And don’t forget black-on-black crime. Nobody’s talking about black-on-black crime.

Now, look at this picture of a cop hugging a little black boy. See. Not all cops are bad. How unfair it is to condemn all police for the actions of a few bad apples. A few bad apples who will never even come to trial for their bad apple actions, but I’m sure there’s something else to look at.

In fact, look here and there and everywhere. But whatever you do, don’t look at the larger, more entrenched, more complicated issues. Keep buying our papers, but don’t take what is revealed too seriously. Let us, the fourth estate, do the thinking for you. Here’s a nice, feel good, picture.

Ironically, the larger issues are revealed by a closer, narrower examination of this now iconic image. Take a closer look at Devonte Hart. Look into his eyes. That’s where the story is. I’m sure that Sgt. Barnum is a nice guy and a good cop. Kudos to him for the role he has played. But the truth of this image is in the eyes of a twelve year old kid—a twelve year old black kid, because, let’s face it, it is imponderable that we would see this image, this expression, in this context, on a twelve year old white kid. Outside of the racial context, this image is meaningless. It is the fear, the hopelessness the uncertain yearning for security and stability mingled in the tears of Devonte Hart that is the real story.

The protests, the anger, the riots, the social anomie that is the outgrowth, is not about Michael Brown, or Eric Garner or any of a number of individual victims who have suddenly become newsworthy. It’s not about good cops or bad cops.

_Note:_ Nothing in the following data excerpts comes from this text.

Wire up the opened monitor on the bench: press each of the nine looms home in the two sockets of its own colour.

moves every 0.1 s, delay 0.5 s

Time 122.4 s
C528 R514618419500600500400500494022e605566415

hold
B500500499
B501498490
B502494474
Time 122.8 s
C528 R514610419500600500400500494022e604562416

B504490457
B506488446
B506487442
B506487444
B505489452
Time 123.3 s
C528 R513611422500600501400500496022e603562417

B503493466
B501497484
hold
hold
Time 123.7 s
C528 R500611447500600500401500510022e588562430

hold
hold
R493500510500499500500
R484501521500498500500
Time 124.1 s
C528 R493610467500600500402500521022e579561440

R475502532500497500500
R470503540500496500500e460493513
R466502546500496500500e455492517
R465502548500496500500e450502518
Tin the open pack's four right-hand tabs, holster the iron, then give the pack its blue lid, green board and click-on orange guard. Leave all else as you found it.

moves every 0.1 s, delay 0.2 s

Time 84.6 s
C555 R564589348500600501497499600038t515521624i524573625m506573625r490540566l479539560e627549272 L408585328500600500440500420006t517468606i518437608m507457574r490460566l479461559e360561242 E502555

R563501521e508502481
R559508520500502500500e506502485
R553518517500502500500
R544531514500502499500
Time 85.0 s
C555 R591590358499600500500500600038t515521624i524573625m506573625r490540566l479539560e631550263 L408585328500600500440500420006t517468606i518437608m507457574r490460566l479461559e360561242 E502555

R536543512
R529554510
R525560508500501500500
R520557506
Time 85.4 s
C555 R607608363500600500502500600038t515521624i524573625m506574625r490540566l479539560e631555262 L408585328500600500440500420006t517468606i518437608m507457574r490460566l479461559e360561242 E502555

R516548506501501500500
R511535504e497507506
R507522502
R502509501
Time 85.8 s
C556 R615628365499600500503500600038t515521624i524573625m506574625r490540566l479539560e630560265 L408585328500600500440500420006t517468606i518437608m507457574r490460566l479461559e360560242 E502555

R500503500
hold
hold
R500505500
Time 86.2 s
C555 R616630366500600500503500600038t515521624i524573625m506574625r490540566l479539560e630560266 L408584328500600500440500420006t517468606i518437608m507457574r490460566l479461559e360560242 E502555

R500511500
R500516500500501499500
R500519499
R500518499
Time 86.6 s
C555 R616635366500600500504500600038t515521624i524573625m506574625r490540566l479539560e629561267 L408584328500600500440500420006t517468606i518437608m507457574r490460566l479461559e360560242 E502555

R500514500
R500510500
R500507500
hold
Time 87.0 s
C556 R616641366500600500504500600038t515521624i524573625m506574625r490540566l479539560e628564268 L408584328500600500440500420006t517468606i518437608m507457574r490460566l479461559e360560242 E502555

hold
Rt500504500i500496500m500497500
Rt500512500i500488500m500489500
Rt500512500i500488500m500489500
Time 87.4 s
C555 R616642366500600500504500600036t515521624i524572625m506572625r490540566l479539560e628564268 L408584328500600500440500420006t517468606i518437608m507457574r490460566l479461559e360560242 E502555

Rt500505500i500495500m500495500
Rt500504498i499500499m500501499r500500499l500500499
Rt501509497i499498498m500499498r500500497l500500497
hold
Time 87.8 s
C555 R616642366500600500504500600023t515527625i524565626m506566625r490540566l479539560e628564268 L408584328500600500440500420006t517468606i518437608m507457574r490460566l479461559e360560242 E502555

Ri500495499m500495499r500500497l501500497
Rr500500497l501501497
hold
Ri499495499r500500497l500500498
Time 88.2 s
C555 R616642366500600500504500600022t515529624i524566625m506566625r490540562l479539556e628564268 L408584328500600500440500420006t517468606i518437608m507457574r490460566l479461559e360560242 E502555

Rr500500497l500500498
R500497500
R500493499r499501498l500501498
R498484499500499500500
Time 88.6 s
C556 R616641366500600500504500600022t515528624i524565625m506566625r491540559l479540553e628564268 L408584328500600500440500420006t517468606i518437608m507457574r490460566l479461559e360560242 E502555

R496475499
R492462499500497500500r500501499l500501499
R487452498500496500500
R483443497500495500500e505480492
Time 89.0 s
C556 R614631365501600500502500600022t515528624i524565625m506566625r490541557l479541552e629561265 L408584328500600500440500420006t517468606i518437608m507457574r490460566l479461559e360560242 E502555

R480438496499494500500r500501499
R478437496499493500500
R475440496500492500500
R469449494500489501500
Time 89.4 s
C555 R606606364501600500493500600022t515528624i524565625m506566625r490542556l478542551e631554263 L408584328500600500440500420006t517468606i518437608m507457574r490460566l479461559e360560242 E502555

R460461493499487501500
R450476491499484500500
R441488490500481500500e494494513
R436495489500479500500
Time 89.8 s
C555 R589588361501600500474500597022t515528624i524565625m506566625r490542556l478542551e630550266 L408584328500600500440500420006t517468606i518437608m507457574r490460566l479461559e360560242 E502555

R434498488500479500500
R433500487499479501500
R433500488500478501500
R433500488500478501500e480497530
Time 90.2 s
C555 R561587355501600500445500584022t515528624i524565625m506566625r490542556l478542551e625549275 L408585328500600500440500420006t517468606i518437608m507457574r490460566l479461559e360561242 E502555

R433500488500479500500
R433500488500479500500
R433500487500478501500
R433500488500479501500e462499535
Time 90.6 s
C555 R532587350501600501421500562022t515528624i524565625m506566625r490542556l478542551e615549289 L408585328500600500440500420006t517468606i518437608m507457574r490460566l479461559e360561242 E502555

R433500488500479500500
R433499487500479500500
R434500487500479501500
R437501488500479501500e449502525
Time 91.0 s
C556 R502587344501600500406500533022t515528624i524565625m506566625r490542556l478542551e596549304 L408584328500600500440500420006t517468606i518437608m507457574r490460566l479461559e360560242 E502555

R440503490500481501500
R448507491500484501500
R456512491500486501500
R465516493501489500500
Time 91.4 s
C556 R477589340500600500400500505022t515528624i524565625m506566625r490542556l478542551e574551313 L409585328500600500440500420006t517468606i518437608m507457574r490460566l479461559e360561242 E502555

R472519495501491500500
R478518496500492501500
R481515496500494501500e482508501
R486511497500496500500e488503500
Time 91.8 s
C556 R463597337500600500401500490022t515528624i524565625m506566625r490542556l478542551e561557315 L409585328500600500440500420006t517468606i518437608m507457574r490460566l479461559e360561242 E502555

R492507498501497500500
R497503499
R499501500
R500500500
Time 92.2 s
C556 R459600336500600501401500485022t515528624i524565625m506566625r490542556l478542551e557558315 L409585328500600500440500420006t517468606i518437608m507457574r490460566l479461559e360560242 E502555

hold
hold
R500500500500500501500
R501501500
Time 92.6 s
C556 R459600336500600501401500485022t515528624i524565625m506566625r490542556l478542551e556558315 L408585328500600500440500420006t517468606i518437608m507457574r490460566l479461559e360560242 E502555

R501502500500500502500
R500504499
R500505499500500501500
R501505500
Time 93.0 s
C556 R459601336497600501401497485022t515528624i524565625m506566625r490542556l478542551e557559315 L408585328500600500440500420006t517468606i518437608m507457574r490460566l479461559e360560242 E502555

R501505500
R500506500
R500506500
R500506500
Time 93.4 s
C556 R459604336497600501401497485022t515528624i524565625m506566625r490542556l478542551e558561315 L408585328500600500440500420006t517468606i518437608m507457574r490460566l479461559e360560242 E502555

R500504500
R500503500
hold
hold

The real story, the story we need to see is that represented in the eyes of Devonte Hart. This is where race and class intersect with exploitation and oppression. Where prejudice and racism is incorporated into our social institutions, integrated into our perceptions through generations of social learning, the result will always be the construction and legitimization of the victimizer’s actions toward his victims. The norms that guide our behaviors are the result of hundreds of years of history and social processes. Officer Wilson’s interactions with Michael Brown were almost foreordained. A white cop, ingrained with the knowledge that his authority is to be respected, that black skinned suspects must be put in their place. A black male, knowing that he cannot expect justice from the police, must negotiate a tenuous sense of self and manhood between  conflicting and ubiquitous fear and anger. A community, wanting for economic and political justice, understanding that the police, the elected officials, the so-called justice system, does not exist for their protection. The badges and the guns are there to protect communities that matter, white communities, wealthy communities, from “those people”. If that means a de facto death sentence for shop-lifting, or for just being big and black and scary for that matter, so be it. The result is another black man, laying in the street, police bullets invading his body.

No more! We will take this no more!

Respect law and order despite the incessant disrespect that the law shows for you?

No more!

Protest peacefully despite never living a day in peace?

No more!

So when we look into Devonte Hart’s eyes, we must recognize that he is looking into his own future. We must try to see what he sees, and understand that there is more to this story than a cop hugging a boy or a victim slain. This is the story of oppression, exploitation, the systematic targeting of a community and the theft of Devonte Hart’s future.

That is the real story revealed in this image.